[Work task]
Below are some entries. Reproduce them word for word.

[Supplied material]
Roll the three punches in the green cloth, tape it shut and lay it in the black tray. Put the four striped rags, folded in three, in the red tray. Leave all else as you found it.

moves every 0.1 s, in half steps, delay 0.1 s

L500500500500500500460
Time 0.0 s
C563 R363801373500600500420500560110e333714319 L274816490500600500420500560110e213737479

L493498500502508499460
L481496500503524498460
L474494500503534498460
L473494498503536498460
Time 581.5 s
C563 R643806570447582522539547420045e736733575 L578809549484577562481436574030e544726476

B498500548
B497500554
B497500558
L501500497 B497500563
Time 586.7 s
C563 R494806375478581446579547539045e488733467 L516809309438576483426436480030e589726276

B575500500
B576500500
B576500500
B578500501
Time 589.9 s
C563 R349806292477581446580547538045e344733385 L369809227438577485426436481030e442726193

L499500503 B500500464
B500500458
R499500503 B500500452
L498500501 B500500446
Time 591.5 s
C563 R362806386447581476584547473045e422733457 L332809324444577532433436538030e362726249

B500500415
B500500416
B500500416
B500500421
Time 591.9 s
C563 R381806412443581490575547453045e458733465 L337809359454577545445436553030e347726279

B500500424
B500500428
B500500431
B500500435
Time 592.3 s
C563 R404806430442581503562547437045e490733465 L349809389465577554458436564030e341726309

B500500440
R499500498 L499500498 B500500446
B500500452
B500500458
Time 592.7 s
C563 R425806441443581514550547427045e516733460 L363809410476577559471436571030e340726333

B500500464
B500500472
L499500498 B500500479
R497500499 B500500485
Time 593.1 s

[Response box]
Roll the three punches in the green cloth, tape it shut and lay it in the black tray. Put the four striped rags, folded in three, in the red tray. Leave all else as you found it.

moves every 0.1 s, in half steps, delay 0.1 s

L500500500500500500460
Time 0.0 s
C563 R363801373500600500420500560110e333714319 L274816490500600500420500560110e213737479

L493498500502508499460
L481496500503524498460
L474494500503534498460
L473494498503536498460
Time 581.5 s
C563 R643806570447582522539547420045e736733575 L578809549484577562481436574030e544726476

B498500548
B497500554
B497500558
L501500497 B497500563
Time 586.7 s
C563 R494806375478581446579547539045e488733467 L516809309438576483426436480030e589726276

B575500500
B576500500
B576500500
B578500501
Time 589.9 s
C563 R349806292477581446580547538045e344733385 L369809227438577485426436481030e442726193

L499500503 B500500464
B500500458
R499500503 B500500452
L498500501 B500500446
Time 591.5 s
C563 R362806386447581476584547473045e422733457 L332809324444577532433436538030e362726249

B500500415
B500500416
B500500416
B500500421
Time 591.9 s
C563 R381806412443581490575547453045e458733465 L337809359454577545445436553030e347726279

B500500424
B500500428
B500500431
B500500435
Time 592.3 s
C563 R404806430442581503562547437045e490733465 L349809389465577554458436564030e341726309

B500500440
R499500498 L499500498 B500500446
B500500452
B500500458
Time 592.7 s
C563 R425806441443581514550547427045e516733460 L363809410476577559471436571030e340726333

B500500464
B500500472
L499500498 B500500479
R497500499 B500500485
Time 593.1 s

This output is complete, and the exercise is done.